Я часто представлял себе, как по пути в Москву поезд непременно остановится где-нибудь на безлюдном разъезде в лесу, я выскочу и увижу на зернистом песке насыпи, около рельса, почти прижавшийся к нему ворсистый стебель подорожника с сиреневой щеткой чешуек –
За лесом подымается серебряным выпуклым краем белая туча. От нее долетает медленное погромыхивание.
Нельзя понять, идет ли это где-то далеко за лесом товарный поезд или это пробует голос еще не окрепший полевой гром.

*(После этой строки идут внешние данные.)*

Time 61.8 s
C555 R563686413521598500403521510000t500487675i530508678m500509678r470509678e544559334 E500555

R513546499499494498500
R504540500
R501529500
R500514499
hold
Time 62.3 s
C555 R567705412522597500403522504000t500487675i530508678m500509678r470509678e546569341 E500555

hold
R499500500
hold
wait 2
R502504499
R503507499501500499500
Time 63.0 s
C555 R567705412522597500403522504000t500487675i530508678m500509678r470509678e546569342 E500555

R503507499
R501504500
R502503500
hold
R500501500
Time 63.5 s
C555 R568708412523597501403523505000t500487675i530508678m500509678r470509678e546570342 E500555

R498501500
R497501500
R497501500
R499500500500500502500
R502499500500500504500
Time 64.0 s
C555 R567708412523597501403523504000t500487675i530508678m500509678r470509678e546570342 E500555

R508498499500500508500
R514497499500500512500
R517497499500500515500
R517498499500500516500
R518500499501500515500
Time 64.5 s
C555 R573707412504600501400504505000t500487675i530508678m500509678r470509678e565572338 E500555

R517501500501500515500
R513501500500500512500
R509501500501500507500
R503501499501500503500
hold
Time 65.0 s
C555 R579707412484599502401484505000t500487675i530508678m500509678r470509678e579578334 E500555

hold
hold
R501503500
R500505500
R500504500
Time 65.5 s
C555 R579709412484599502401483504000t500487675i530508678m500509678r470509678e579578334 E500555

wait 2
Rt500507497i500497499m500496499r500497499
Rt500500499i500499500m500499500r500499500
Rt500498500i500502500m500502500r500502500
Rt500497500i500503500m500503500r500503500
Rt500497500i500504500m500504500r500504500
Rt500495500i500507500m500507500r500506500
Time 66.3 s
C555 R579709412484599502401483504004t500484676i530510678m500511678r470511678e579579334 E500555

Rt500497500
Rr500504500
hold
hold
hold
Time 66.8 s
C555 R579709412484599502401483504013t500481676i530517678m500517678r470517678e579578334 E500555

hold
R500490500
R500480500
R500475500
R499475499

Когда я представлял себе эти простые и бесхитростные картины, у меня захватывало дыхание. Я готов был отдать за один летний день на Севере тающую пену всех здешних прибоев, картинную лазурь всех волн и далей и всю густо-розовую и таинственную мглу Малой Азии. Там некогда вздымался Пергам, и статуи цариц скульпторы высекали из теплого камня, как бы покрытого морским загаром.
Почти сорок лет спустя я увидел самую гениальную, нежную и ранящую сердце своей божественной женственностью скульптурную голову царицы Нефертити{140}. Трудно было удержаться, чтобы не написать о ней тотчас же целую восторженную главу.
Но тогда я был готов променять ропот морского прибоя на писк воды, что сочится через гнилые доски мельничной плотины где-нибудь под Костромой, сочится и брызжет на высокие папоротники.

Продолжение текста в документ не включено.